Marrying Protein Synthetic Biology and Bioelectronic Transistors for the Rapid Detection of Single Protein Molecules (SARS-CoV-2 or otherwise)
Synthetic Biology Engineering Evolution Design SEED
2021
2021 Synthetic Biology: Engineering, Evolution & Design (SEED)
Poster Session
Poster Presenters - Accepted
The COVID-19 pandemic highlighted the need for rapid protein detection and quantification at the single-molecule level in a format that is simple and robust enough for widespread point-of-care applications. We here introduce a modular nanobody-organic electrochemical transistor (OECT) architecture that enables the fast and specific detection and quantification of single-molecule to nanomolar protein antigen concentrations in complex bodily fluids. The sensor combines advances in OECT design with a novel organic semiconductor material, a miniaturized antigen receptor and a modular biological immobilization strategy. Protein antigens are recognized by nanobody-spyCatcher fusion proteins that autocatalytically self-assemble onto a disposable gate electrode with perfectly controlled orientation and at their maximal physically possible density.

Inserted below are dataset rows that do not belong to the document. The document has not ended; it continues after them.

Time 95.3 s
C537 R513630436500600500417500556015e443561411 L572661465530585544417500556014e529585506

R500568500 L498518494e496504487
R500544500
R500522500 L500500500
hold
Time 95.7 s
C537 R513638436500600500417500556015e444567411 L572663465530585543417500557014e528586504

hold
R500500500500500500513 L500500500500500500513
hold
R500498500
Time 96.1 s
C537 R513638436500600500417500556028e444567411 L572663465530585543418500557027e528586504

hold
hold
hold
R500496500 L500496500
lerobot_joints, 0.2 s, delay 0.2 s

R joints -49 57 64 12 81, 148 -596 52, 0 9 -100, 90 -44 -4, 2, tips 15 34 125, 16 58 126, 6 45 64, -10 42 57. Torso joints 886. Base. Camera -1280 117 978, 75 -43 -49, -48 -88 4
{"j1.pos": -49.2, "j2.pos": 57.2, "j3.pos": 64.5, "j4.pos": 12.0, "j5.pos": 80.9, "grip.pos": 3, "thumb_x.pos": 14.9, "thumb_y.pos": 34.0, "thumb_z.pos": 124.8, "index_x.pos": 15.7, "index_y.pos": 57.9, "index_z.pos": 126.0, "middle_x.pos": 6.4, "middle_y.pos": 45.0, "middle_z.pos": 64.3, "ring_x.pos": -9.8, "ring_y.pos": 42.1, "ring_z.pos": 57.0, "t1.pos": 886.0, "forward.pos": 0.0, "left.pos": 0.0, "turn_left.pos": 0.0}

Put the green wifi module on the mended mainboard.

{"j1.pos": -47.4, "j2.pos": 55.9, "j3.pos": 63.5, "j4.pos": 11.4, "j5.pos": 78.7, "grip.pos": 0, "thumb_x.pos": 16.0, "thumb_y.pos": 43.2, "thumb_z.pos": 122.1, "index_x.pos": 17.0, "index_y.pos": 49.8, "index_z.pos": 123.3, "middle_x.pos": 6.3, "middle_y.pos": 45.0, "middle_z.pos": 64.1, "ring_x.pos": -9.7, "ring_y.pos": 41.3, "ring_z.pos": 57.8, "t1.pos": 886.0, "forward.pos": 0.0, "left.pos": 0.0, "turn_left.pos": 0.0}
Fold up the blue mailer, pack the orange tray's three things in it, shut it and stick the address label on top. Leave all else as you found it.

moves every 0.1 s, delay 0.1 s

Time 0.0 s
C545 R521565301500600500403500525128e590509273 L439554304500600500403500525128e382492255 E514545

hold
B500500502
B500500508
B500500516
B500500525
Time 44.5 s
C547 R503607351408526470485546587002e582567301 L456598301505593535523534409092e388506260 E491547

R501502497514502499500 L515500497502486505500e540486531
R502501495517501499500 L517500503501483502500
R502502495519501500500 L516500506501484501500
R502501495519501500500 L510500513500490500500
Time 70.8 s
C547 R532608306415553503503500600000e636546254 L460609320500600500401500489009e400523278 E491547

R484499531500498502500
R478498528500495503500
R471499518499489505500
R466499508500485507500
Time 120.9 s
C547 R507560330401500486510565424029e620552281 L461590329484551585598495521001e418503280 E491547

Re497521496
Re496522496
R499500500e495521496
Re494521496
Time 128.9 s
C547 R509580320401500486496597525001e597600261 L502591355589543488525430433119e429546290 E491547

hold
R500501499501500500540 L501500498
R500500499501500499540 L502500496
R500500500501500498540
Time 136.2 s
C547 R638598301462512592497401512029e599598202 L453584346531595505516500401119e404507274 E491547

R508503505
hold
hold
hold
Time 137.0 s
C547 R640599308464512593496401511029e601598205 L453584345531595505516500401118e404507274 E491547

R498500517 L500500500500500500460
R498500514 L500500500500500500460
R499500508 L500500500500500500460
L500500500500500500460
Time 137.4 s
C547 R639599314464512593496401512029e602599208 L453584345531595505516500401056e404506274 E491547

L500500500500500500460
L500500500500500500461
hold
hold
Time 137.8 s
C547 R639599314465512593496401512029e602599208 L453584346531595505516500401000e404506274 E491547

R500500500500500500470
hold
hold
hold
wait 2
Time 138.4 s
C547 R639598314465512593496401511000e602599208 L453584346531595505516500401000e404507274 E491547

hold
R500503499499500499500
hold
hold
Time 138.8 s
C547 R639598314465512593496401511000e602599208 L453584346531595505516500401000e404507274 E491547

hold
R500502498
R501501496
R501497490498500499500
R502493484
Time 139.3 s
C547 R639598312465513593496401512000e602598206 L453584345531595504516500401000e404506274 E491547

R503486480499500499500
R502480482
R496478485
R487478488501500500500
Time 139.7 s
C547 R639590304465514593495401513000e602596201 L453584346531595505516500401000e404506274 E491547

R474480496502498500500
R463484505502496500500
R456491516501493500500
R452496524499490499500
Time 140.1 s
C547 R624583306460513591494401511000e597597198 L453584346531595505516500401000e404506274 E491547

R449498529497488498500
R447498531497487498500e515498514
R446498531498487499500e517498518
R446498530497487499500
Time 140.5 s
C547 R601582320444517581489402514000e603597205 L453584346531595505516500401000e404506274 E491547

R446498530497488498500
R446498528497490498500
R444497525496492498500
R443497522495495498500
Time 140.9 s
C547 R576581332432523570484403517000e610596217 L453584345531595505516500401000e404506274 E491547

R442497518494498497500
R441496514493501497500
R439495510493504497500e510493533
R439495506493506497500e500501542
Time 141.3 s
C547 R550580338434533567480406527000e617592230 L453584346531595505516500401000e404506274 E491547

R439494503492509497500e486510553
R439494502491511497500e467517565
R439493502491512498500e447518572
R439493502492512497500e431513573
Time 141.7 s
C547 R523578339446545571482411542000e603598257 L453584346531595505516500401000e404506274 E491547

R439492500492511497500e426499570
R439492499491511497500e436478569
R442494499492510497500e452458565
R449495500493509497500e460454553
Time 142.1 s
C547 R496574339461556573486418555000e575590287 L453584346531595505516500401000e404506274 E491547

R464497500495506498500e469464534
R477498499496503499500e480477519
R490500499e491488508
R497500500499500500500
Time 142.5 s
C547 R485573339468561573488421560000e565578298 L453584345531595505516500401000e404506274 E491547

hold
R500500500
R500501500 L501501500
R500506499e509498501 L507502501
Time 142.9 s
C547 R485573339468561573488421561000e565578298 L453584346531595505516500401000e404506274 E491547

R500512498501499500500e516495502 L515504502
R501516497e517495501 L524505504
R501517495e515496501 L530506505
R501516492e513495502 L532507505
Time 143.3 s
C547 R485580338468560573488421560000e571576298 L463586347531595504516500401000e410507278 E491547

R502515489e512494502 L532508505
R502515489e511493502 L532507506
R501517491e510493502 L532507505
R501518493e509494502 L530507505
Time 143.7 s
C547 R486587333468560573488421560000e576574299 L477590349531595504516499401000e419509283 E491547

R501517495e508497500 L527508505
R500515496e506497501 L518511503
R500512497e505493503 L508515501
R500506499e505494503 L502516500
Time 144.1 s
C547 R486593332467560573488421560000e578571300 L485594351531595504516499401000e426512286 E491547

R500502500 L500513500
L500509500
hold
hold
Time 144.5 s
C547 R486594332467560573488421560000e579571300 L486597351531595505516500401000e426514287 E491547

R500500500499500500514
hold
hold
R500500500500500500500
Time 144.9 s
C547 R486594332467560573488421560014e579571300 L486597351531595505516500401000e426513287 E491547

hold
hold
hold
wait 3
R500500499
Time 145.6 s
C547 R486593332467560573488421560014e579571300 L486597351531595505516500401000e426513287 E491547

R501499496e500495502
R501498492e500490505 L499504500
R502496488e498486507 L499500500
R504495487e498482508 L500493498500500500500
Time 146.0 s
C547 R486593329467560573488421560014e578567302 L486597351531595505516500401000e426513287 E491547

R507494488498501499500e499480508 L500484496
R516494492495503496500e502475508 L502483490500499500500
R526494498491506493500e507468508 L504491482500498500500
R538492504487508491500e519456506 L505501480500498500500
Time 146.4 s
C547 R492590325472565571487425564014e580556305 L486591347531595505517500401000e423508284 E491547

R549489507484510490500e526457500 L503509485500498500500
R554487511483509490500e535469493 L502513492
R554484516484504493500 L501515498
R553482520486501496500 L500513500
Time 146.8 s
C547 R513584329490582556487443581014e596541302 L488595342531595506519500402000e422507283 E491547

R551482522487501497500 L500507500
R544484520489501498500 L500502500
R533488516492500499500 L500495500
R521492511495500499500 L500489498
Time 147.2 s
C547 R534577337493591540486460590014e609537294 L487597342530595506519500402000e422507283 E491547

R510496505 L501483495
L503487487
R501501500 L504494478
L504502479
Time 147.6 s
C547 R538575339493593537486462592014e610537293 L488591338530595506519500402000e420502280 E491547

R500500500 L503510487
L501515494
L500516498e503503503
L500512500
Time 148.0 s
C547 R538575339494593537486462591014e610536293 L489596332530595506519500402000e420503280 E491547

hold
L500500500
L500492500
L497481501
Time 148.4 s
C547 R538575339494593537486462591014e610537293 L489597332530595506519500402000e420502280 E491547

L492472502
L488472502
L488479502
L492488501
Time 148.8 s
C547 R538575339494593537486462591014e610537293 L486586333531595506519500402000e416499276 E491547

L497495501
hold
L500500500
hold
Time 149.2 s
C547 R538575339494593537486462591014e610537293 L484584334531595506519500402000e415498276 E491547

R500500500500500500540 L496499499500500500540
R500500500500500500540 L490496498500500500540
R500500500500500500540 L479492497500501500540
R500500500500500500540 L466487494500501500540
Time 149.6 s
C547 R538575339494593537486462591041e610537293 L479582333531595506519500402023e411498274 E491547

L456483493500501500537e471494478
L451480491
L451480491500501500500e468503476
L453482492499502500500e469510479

The resulting sensor provides results after a 10 minutes exposure to 5 µL of unprocessed samples, maintains high specificity and single-molecule sensitivity in human saliva or serum, is mostly re-usable and can be rapidly reprogrammed towards any protein target for which nanobodies exist. We demonstrate the use of this highly modular platform for the detection of green fluorescent protein, SARS-CoV-1/2, and MERS-CoV spike proteins and validate the sensor for COVID-19 screening in unprocessed clinical nasopharyngeal swab and saliva samples.